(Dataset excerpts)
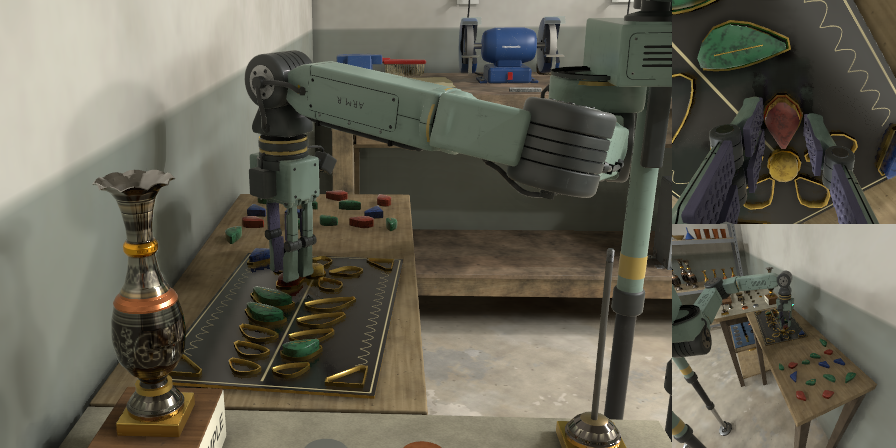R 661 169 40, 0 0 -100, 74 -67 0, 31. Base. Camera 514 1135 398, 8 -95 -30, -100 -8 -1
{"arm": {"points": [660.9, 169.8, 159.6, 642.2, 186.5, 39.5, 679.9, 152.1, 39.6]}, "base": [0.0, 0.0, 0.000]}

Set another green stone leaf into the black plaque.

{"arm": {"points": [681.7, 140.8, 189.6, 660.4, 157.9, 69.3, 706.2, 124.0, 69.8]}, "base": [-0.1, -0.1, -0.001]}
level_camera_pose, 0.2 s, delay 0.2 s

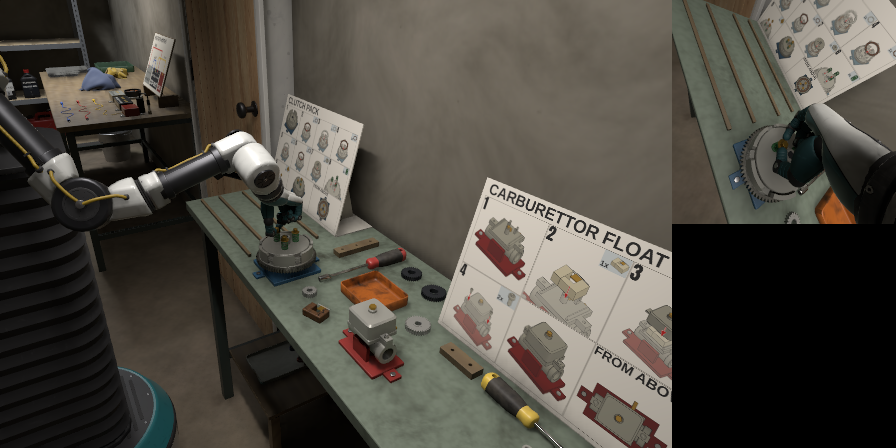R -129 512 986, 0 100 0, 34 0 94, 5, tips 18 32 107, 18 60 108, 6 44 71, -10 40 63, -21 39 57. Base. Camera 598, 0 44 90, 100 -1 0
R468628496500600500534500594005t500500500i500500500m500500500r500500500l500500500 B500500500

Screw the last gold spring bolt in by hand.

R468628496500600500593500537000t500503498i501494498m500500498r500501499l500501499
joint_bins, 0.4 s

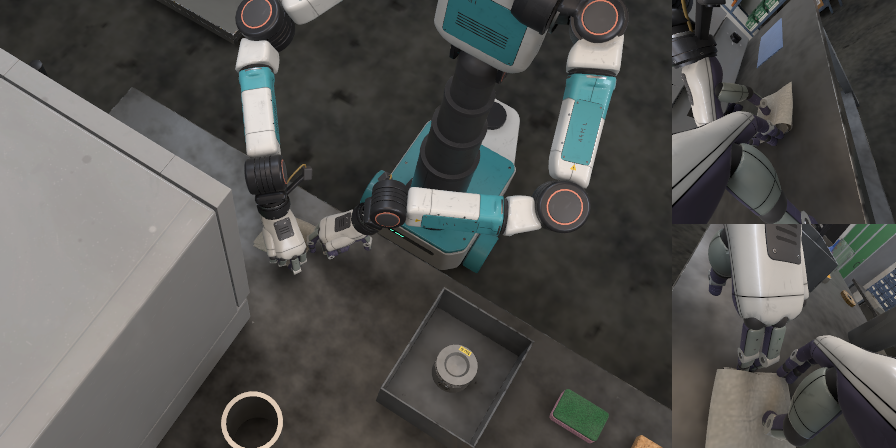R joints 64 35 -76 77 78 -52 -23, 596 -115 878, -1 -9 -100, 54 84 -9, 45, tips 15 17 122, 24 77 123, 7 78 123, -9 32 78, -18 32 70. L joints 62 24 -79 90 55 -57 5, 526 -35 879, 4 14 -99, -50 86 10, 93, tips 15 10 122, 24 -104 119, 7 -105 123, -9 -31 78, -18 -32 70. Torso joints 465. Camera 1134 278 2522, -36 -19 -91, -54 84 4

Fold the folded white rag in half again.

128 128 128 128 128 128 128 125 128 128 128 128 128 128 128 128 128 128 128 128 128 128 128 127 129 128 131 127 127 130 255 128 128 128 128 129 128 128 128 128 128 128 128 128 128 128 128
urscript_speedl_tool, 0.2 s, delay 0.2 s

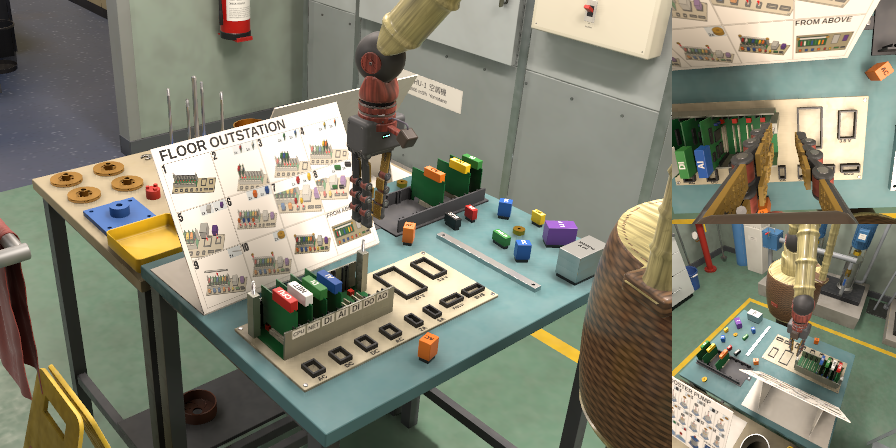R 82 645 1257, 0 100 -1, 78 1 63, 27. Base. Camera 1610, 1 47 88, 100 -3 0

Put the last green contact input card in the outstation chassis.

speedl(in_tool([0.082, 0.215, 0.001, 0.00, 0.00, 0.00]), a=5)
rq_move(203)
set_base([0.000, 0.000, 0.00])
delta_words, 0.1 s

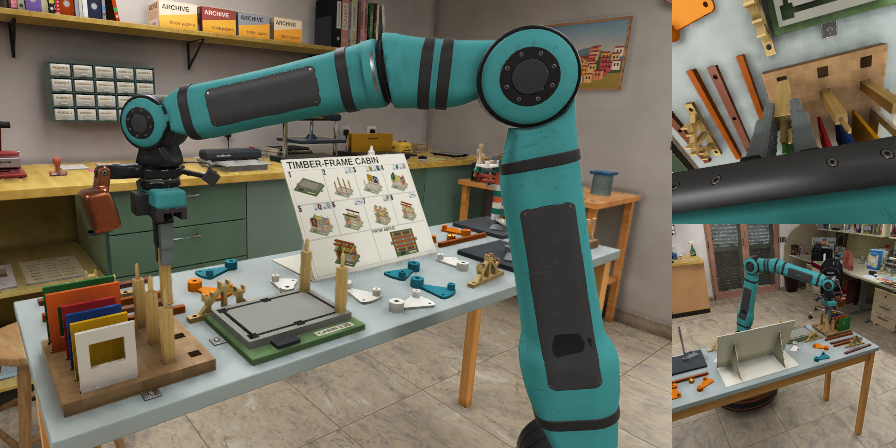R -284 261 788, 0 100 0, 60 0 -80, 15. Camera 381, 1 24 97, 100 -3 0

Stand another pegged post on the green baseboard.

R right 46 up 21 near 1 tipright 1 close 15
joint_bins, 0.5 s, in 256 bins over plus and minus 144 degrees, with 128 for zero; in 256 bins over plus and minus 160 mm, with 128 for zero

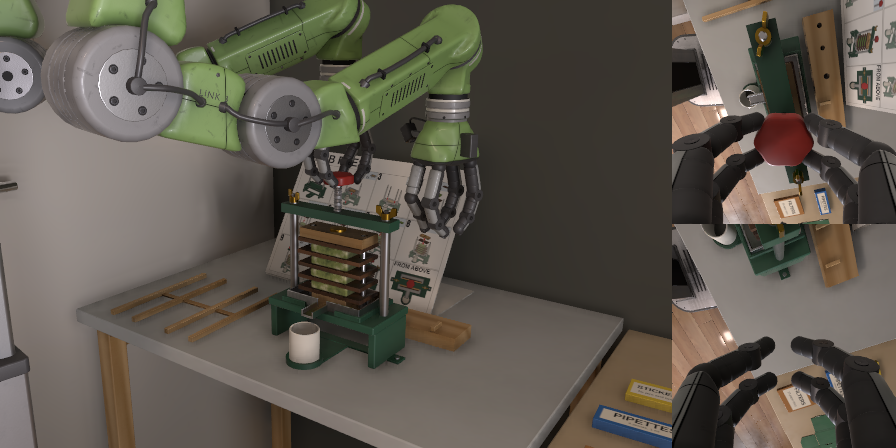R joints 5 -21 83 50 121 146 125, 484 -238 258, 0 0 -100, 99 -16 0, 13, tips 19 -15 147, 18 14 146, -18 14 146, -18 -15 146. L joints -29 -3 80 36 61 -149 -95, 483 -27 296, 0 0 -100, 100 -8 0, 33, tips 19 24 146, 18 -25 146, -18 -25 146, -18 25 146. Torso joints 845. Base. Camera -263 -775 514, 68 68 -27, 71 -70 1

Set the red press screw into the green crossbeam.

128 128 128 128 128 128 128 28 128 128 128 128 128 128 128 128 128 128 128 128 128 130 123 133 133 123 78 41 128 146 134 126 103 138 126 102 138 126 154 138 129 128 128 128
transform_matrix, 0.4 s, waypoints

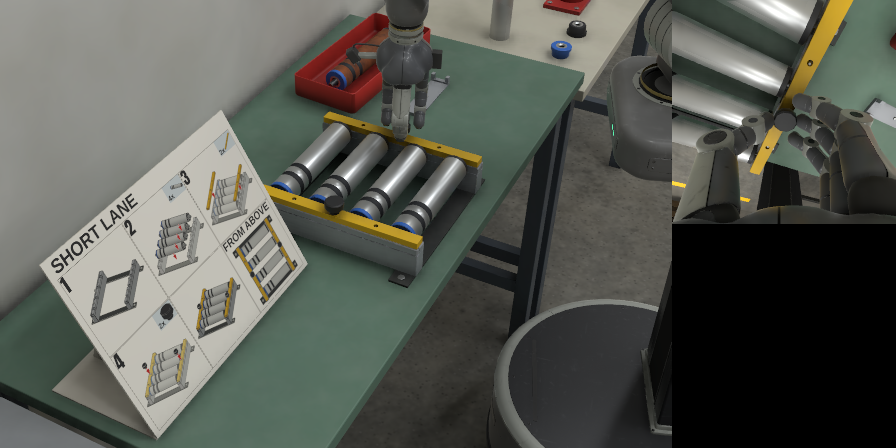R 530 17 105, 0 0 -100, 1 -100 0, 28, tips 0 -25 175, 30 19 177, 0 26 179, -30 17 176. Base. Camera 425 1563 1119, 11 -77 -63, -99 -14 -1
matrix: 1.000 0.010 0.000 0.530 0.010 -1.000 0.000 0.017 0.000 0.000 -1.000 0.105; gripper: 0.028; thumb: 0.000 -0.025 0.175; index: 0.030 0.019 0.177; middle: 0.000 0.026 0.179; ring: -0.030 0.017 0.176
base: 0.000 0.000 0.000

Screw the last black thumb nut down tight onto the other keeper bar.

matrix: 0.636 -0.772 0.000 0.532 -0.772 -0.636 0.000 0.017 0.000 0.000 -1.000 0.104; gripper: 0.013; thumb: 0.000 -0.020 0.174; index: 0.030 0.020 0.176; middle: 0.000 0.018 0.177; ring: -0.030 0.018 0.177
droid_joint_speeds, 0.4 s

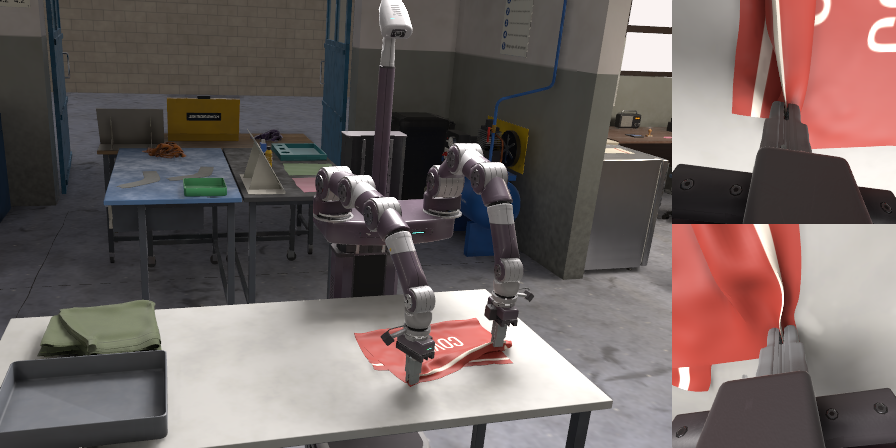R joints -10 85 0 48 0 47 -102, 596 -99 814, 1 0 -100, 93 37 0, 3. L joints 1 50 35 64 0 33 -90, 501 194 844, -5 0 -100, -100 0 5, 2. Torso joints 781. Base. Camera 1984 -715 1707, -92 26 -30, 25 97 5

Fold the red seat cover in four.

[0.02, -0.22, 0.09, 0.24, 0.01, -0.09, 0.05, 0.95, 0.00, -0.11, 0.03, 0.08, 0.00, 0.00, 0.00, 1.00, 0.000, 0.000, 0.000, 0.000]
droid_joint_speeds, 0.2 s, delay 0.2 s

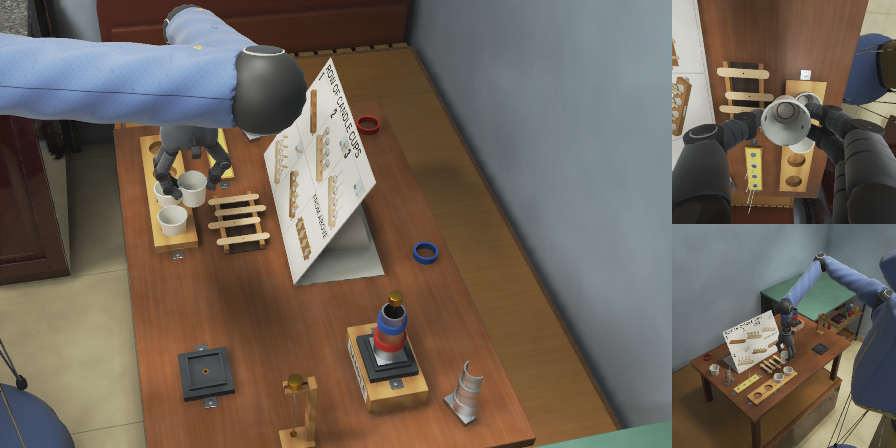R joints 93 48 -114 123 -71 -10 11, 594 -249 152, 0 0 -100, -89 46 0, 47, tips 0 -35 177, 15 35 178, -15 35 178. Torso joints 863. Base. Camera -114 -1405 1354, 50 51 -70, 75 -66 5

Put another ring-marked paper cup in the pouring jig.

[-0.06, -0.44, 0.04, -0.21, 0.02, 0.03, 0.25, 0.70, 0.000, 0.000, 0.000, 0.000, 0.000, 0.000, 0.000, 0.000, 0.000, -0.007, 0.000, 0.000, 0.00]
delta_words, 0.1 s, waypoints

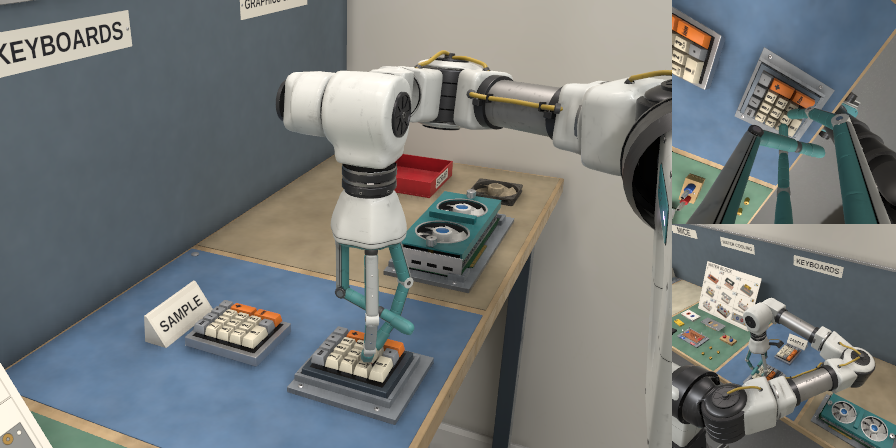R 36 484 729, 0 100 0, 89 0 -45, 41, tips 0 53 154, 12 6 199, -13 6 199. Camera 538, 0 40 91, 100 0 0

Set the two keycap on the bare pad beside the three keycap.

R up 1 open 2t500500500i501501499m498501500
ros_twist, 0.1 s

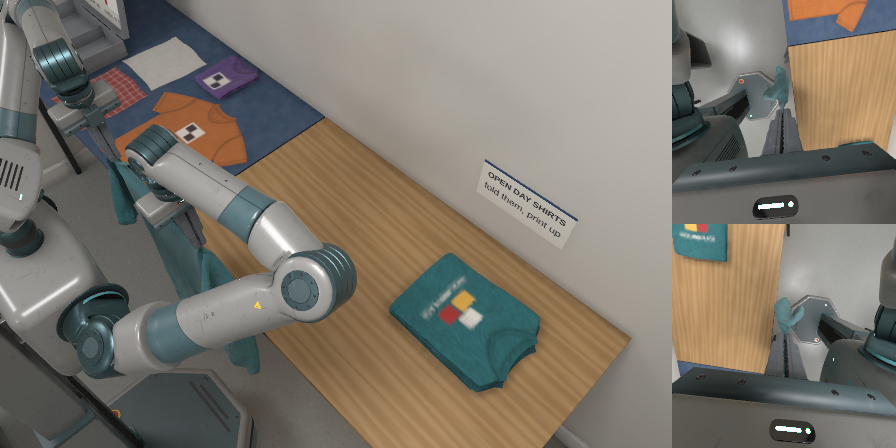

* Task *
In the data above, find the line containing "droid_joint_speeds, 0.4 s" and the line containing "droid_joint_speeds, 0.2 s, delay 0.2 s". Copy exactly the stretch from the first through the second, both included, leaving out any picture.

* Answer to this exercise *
droid_joint_speeds, 0.4 s

R joints -10 85 0 48 0 47 -102, 596 -99 814, 1 0 -100, 93 37 0, 3. L joints 1 50 35 64 0 33 -90, 501 194 844, -5 0 -100, -100 0 5, 2. Torso joints 781. Base. Camera 1984 -715 1707, -92 26 -30, 25 97 5

Fold the red seat cover in four.

[0.02, -0.22, 0.09, 0.24, 0.01, -0.09, 0.05, 0.95, 0.00, -0.11, 0.03, 0.08, 0.00, 0.00, 0.00, 1.00, 0.000, 0.000, 0.000, 0.000]
droid_joint_speeds, 0.2 s, delay 0.2 s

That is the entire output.